Testing nextGen Gallery

At work in the main library on a bitter cold, slow winter morning.  Thought I’d find some new WordPress plugins.  You’ll see a del.ici.ous plugin on the right sidebar and I’ll test out an image gallery plugin using this post.

My Thoughts Exactly, Mr. Kay

Reading a great interview with Alan Kay about computers and education, I came across this gem:

Q: What do you think of the current trend toward one-to-one computing in schools, in which every kid has his or her own laptop or handheld?
A: Well, that’s why I invented the idea of the Dynabook [Kay's 1968 prototype for a wirelessly networked, multimedia laptop]. That’s the whole point of that concept. As Seymour Papert once pointed out, just imagine the absurdity of a school that has only two pencils in each classroom. Or imagine a school where all the pencils are locked up in a special room.

But I think the big problem is that schools have very few ideas about what to do with the computers once the kids have them. It’s basically just tokenism, and schools just won’t face up to what the actual problems of education are, whether you have technology or not.

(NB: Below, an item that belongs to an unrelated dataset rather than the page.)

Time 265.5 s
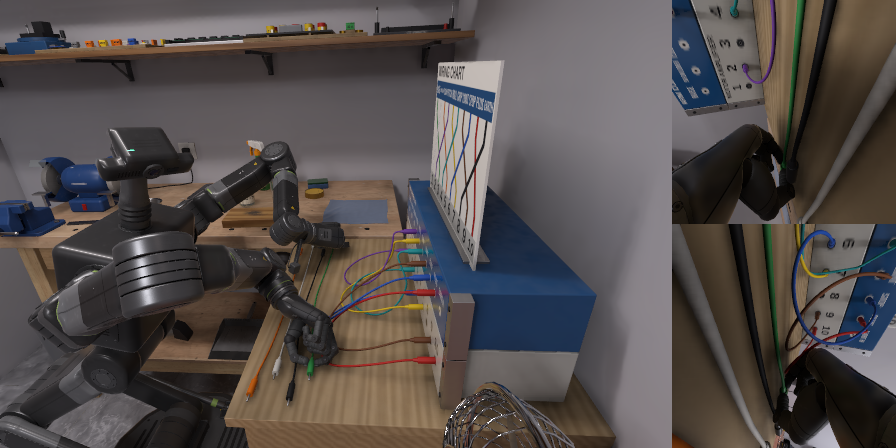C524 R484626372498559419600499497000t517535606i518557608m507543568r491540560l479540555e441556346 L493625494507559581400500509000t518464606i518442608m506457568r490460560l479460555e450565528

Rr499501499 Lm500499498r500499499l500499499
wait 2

Think about it: How many books do schools have—and how well are children doing at reading? How many pencils do schools have—and how well are kids doing at math? It’s like missing the difference between music and instruments. You can put a piano in every classroom, but that won’t give you a developed music culture, because the music culture is embodied in people.

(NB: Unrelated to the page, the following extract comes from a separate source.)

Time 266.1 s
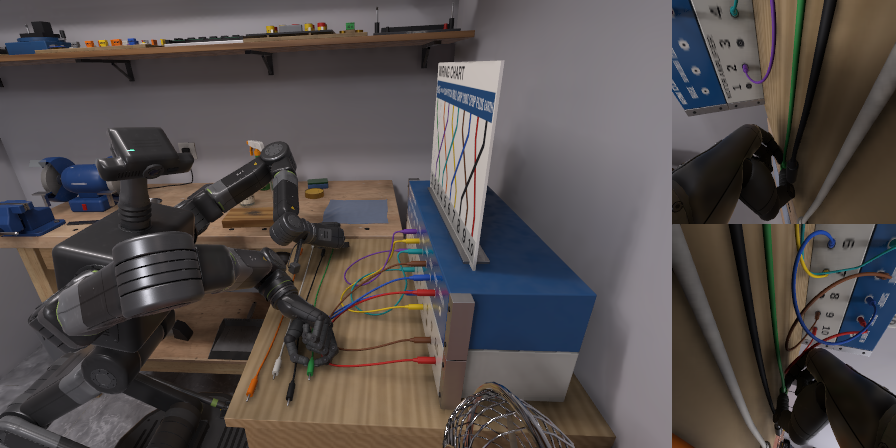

On the other hand, if you have a musician who is a teacher, then you don’t need musical instruments, because the kids can sing and dance. But if you don’t have a teacher who is a carrier of music, then all efforts to do music in the classroom will fail—because existing teachers who are not musicians will decide to teach the C Major scale and see what the bell curve is on that.

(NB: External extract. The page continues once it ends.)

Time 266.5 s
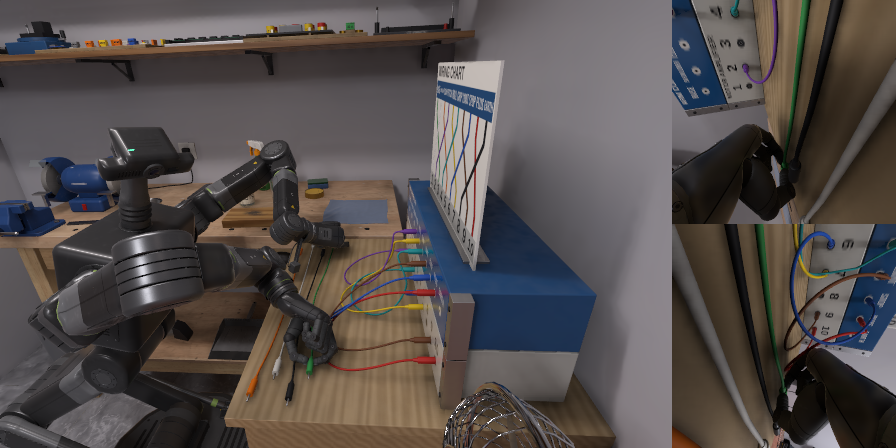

The important thing here is that the music is not in the piano. And knowledge and edification is not in the computer. The computer is simply an instrument whose music is ideas.

Educators have to face up to what 21st-century education needs to be about, and start thinking about solving that problem long before they bring the computer
on the scene.

A Little Note From 1844

On my rounds in the computer lab in the music library I ran across a book called Music Explained to the World by F.J Fetis, originally written in French.  Seeing the date 1844 stamped on the front (this copy was a newer printing) I opened it at the introduction and found Fetis’ thoughts interesting enough to post here (though by no means earth shattering):

Science is not born with us. No knowledge is so simple that we are not forced to acquire it either by experience or by education. This proposition, so true in every thing,  is indisputable in all that relates to art. The unpractised eye cannot distinguish the qualities or defects of a painting, nor the untutored ear the combinations of harmony. Undoubtedly, the habitual use of the eye and the ear is sufficient in many cases to enable us to perceive the beauties of painting or music; but this is in itself an education.

There is, however, a great difference between this vague feeling, which has no other origin than mere sensations, and that certainty of judgment which is the result of positive knowledge. Every art has its principles, which we must study, in order to increase our enjoyment, while we are forming our taste. Those of music are more complex than those of painting; and besides, music is at once a science and an art. This complexity renders the study of it long and difficult for those who wish to acquire a certain degree of skill. Unfortunately, it is scarcely possible to shorten the time which must be devoted to it. With whatever readiness we may be gifted, to whatever process we resort, whatever method we adopt, still it will be necessary to accustom our organs to read with ease the great number of characters of which musical writing is composed, to produce the prescribed tones with precision, to feel the division of the measures, and, finally, to combine all these elements of the art. Time alone can enable us to accomplish this.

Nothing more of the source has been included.